Participant Provision

Regardless of if an employer adopts the loan maximum loan increase provisions, a participant can choose to delay loan repayments on existing loans.

Under this provision, loan repayment due dates for qualified participants under qualified retirement plans and 403(b) plans occurring from the date of enactment of the CARES Act (March 27, 2020) through December 31, 2020 can be delayed for one year.

At the end of the one-year period, the loan balance and accrued interest should be re-amortized.

Defined Benefit Plan Provisions

Delayed Minimum Requirement Contributions

For those employers that sponsor defined benefit plans, and have minimum funding requirements, due dates for any minimum required contributions for a single-employer defined benefit plan due in 2020 have been delayed until January 1, 2021.

Each minimum required contribution that’s delayed will be increased to include interest accrued during the delay period at the effective rate of interest applying in the plan year of the original due date for the contribution.
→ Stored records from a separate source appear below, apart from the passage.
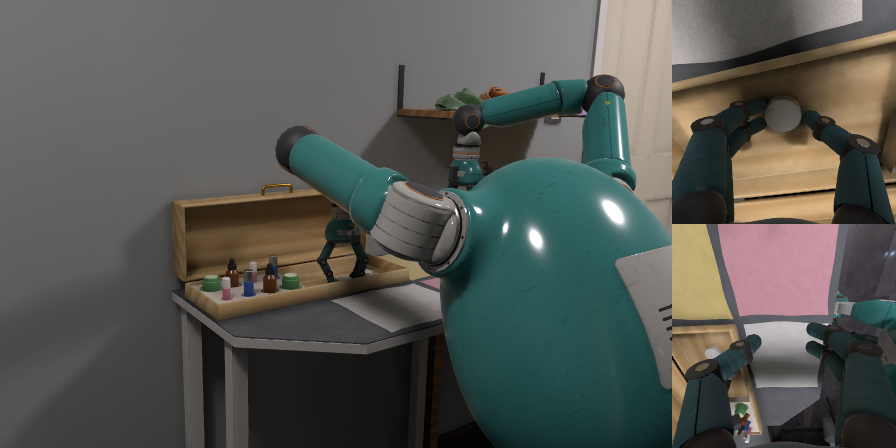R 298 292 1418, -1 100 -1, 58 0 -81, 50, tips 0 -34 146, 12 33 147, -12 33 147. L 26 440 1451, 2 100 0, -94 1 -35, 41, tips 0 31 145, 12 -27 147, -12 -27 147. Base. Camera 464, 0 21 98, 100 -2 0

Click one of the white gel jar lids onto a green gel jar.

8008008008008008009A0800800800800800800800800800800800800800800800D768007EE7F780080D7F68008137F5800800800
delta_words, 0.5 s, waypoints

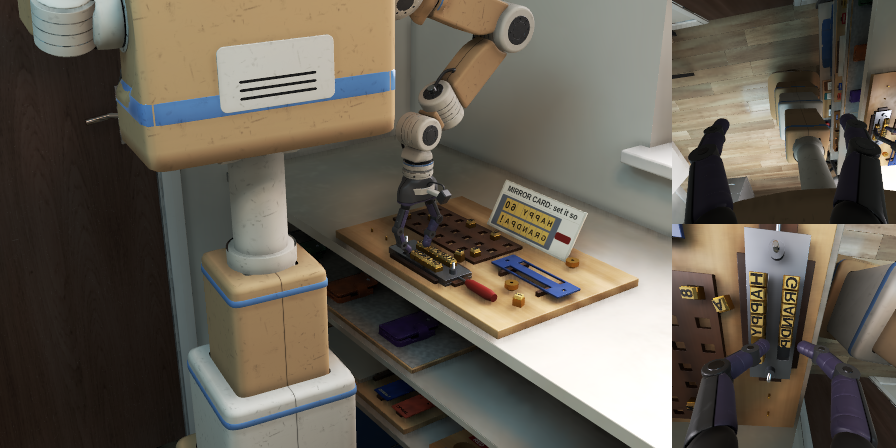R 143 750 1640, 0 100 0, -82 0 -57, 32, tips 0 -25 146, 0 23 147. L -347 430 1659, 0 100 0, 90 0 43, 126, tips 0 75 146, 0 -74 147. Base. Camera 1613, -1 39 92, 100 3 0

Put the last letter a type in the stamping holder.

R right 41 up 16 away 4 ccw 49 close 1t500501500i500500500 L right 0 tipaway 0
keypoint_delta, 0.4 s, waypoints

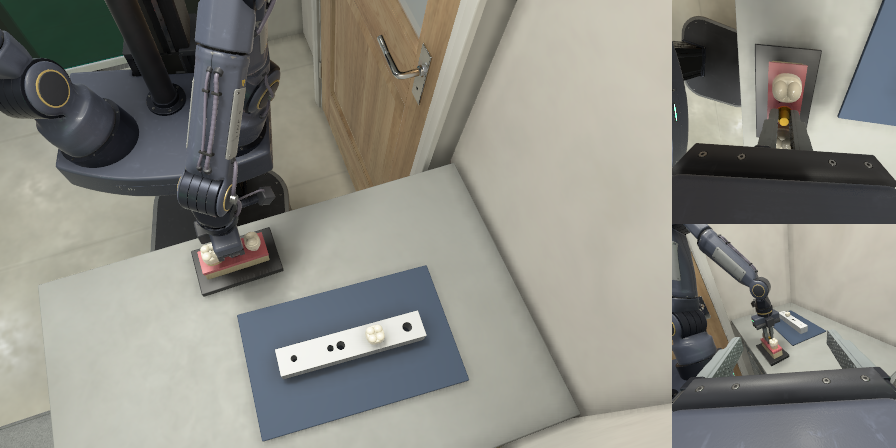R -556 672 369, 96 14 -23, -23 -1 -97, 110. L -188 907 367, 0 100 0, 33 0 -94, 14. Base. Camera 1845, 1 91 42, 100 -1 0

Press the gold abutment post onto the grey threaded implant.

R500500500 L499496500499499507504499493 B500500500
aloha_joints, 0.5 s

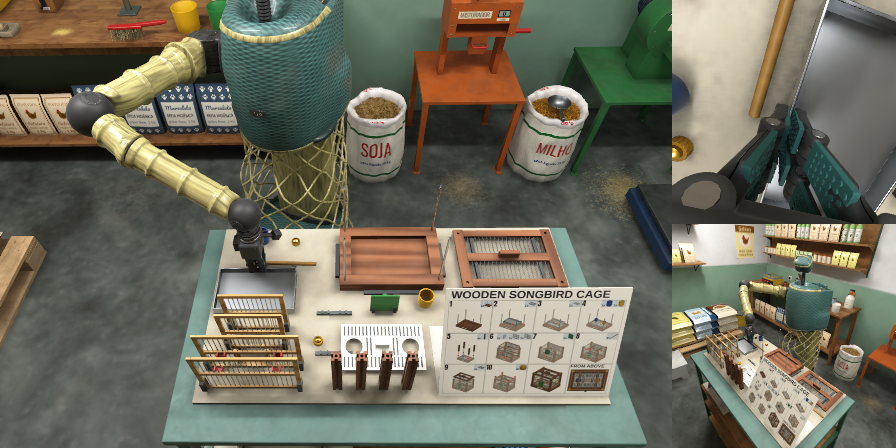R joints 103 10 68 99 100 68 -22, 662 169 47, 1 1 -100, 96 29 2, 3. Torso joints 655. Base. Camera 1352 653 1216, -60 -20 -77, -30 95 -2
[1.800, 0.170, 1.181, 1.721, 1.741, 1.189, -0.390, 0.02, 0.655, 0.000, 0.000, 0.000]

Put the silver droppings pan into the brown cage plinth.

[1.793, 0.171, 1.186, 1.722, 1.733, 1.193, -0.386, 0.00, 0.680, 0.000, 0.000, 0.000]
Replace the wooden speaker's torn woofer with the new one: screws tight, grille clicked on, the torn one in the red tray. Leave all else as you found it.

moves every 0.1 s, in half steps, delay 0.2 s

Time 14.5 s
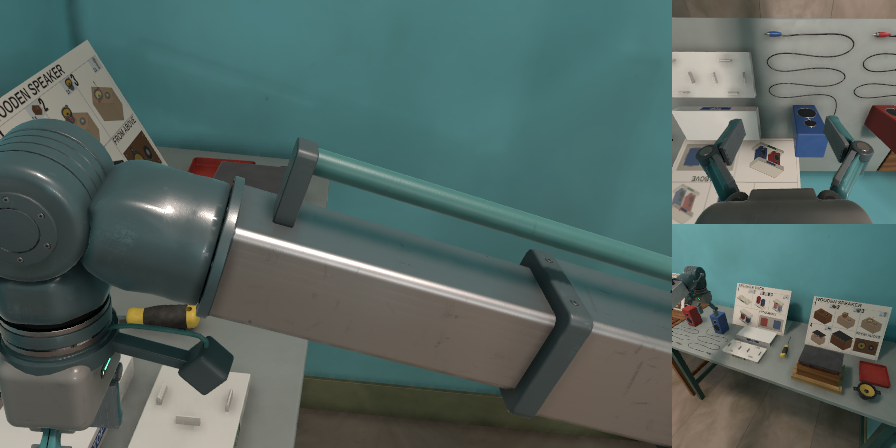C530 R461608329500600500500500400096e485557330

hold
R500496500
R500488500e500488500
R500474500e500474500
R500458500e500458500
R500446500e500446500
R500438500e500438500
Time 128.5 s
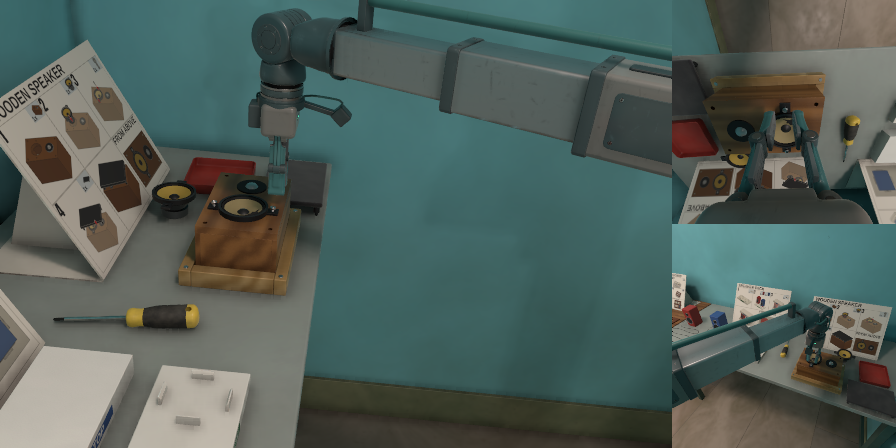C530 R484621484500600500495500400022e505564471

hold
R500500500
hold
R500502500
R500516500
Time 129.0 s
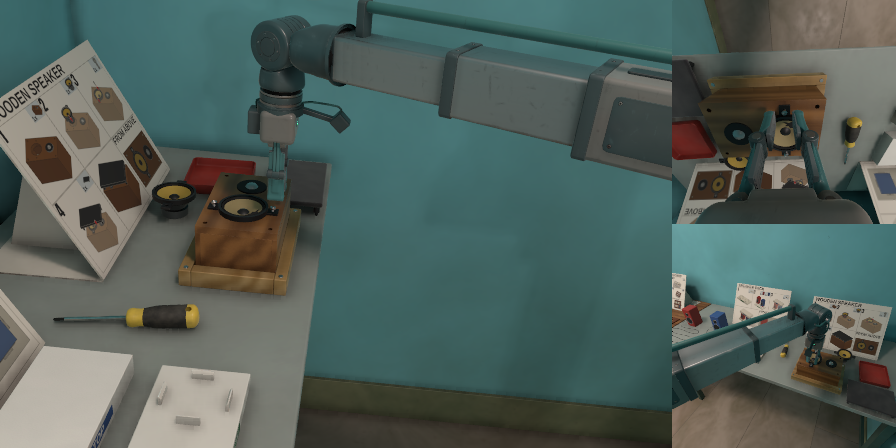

This delayed due date applies to both quarterly contributions that are due on a date during 2020 and the annual contributions with a final due date that was originally scheduled for 2020.

Carry Forward of Funding Target

Defined benefit plans are subject to certain restrictions if they are or become underfunded for the year.

To make this determination, a plan’s actuary reports on the plan’s funded status and their report becomes the basis for those restrictions.

Under this provision, plan sponsors can elect to treat the plan’s adjusted funding target attainment percentage for the last plan year ending before January 1, 2020 as the adjusted funding target attainment percentage for plan years that include calendar year 2020.

Additional Provisions

Plan Amendments

Plans have until at least the end of the 2022 plan year, or later as the Department of Treasury can provide, to adopt the amendments related to the CARES Act.

Expanded Department of Labor Authority

The CARES Act amends Section 518 of the Employee Retirement Income Security Act (ERISA) to provide the Department of Labor (DOL) the ability to postpone certain ERISA filing deadlines for a period of up to one year in the case of a public health emergency.

This applies to both retirement and health plans. The DOL could potentially extend the time for filing documents, such as the annual return on Form 5500. At the time of this release, the DOL hasn’t yet granted any filing extensions.